Pamekasan—Jamiatul Baladiah sangat beruntung. Bermula dari kegandrungannya mengikuti setiap agenda budaya Sivitas Kothèka, kini Diah—begitu ia akrab disapa—resmi menjadi anggota komunitas itu. Dalam Koloman Budaya ke-100 yang digelar 1 Juli 2025 lalu di Kafe Balada, ia didapuk menjadi ketua pelaksana.

Kegiatan kali ini menghadirkan Fikril Akbar sebagai pembicara. Ia merupakan seorang multiprofesi: takmir Lembâna, aktivis budaya, seniman interdisipliner, dan petani. Tema Koloman Budaya kali ini yaitu “Warung Madura sebagai Dramaturgi”. Topik tersebut merupakan turunan dari konsep Pertunjukan 24 Jam yang bakal ditampilkan Lembâna Artgroecosystem—komunitas seni dia—pada 30 Juli nanti di Yogyakarta. “Pertunjukan 24 Jam di Yogya merupakan elevasi dari Babad Lembâna juga praktik-praktik kemaduraan,” kata dia.

Lebih dari separuh pembahasan soal materi turut memaparkan bagaimana konsep dan manajemen Babad Lembâna.
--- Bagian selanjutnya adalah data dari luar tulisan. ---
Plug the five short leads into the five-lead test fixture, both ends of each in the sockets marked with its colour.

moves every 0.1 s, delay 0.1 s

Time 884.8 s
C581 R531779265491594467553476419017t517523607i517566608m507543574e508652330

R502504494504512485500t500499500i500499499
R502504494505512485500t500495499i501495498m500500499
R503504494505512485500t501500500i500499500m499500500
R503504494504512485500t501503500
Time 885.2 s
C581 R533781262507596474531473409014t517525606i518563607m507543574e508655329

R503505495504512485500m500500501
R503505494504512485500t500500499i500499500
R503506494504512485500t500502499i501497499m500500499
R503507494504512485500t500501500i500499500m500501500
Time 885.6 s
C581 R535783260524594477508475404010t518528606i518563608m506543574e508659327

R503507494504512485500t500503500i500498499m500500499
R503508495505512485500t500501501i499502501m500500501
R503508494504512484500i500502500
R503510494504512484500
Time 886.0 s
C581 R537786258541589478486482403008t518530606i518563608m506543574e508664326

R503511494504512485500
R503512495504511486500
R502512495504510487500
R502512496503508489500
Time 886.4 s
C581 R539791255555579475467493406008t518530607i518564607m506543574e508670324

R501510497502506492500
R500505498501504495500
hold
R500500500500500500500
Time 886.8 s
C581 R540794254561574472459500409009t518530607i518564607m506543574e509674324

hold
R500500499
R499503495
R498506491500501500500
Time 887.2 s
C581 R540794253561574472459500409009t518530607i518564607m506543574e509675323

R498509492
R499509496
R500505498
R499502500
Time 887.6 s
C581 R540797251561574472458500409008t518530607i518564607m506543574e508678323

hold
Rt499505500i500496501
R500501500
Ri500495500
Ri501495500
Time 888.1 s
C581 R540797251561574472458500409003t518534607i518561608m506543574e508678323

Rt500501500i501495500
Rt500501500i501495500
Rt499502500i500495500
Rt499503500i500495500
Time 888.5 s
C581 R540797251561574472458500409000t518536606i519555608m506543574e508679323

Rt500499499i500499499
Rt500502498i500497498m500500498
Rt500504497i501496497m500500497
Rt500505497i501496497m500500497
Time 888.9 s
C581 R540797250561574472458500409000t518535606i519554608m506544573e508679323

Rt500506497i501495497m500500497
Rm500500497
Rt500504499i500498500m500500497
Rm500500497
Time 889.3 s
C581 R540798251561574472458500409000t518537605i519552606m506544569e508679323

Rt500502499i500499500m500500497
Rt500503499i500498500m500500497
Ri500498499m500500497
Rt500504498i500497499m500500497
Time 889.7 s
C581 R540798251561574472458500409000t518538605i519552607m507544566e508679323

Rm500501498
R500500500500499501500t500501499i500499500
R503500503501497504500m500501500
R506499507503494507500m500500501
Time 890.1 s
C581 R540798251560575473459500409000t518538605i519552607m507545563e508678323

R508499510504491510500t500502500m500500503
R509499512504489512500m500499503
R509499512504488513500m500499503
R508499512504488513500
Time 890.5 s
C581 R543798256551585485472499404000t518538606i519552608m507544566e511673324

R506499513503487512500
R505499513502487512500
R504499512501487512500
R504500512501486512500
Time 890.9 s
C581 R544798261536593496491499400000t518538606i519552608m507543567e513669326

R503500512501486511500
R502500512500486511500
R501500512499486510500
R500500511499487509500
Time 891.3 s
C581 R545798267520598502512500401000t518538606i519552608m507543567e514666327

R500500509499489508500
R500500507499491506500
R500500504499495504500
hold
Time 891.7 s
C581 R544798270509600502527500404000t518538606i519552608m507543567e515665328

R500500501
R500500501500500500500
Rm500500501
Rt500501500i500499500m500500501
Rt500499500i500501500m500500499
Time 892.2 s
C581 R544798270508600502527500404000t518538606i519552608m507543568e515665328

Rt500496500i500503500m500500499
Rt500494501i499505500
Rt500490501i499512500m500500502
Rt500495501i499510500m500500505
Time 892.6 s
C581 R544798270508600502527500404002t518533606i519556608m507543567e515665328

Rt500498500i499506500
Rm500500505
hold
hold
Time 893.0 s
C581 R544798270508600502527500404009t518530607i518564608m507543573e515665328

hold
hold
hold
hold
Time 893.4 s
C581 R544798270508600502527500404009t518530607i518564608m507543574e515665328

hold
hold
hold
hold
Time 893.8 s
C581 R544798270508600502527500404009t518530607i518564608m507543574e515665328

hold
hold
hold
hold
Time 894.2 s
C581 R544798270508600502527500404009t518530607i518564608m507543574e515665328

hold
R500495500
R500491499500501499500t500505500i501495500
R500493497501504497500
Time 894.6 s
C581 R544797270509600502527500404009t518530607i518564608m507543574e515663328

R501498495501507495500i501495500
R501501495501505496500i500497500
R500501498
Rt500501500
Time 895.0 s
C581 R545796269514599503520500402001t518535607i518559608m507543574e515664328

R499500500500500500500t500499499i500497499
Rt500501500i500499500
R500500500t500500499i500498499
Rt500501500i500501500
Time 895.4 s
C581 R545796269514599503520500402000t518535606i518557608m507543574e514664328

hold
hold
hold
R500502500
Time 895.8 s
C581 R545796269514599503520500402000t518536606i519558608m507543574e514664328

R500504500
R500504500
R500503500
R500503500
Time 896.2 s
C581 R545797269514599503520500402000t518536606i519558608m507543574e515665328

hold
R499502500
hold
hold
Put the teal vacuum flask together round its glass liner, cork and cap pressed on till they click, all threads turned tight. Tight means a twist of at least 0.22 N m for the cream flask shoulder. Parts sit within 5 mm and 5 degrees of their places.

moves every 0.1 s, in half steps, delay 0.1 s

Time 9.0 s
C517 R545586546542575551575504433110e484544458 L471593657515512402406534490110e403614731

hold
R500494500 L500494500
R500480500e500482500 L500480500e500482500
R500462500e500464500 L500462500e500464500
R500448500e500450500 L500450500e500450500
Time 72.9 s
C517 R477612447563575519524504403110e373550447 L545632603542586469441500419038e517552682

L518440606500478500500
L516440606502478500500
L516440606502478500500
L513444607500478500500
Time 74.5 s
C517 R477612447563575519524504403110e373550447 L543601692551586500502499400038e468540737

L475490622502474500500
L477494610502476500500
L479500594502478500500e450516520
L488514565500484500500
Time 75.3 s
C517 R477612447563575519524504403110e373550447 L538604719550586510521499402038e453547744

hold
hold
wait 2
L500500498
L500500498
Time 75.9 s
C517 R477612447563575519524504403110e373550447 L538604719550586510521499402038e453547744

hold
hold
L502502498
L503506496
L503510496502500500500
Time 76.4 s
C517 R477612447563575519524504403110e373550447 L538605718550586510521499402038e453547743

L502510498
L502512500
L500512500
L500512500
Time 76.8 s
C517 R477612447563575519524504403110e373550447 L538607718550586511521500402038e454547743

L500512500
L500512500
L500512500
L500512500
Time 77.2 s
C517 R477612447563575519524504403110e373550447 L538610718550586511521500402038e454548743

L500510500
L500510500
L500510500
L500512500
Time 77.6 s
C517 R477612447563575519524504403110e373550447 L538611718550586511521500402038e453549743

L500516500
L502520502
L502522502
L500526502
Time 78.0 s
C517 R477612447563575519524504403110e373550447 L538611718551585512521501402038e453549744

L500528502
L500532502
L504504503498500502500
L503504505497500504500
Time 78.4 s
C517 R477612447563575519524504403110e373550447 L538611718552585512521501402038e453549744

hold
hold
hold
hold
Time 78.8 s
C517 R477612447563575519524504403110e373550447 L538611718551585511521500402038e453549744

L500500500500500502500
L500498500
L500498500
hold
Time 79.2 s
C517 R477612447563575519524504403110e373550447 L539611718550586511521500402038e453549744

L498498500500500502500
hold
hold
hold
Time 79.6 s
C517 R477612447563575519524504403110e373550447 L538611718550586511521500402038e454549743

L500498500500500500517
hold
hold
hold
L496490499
Rasanya seperti sedang mengikuti studi banding tanpa mesti berkunjung ke tempat yang jauh. Dari pemaparan Fikril, tampak sebuah strategi yang unik dari komunitasnya yang menawarkan kemaduraan sebagai taktik dan metode: ketat tapi luntur, sporadis tapi tersusun, serampangan tapi terukur.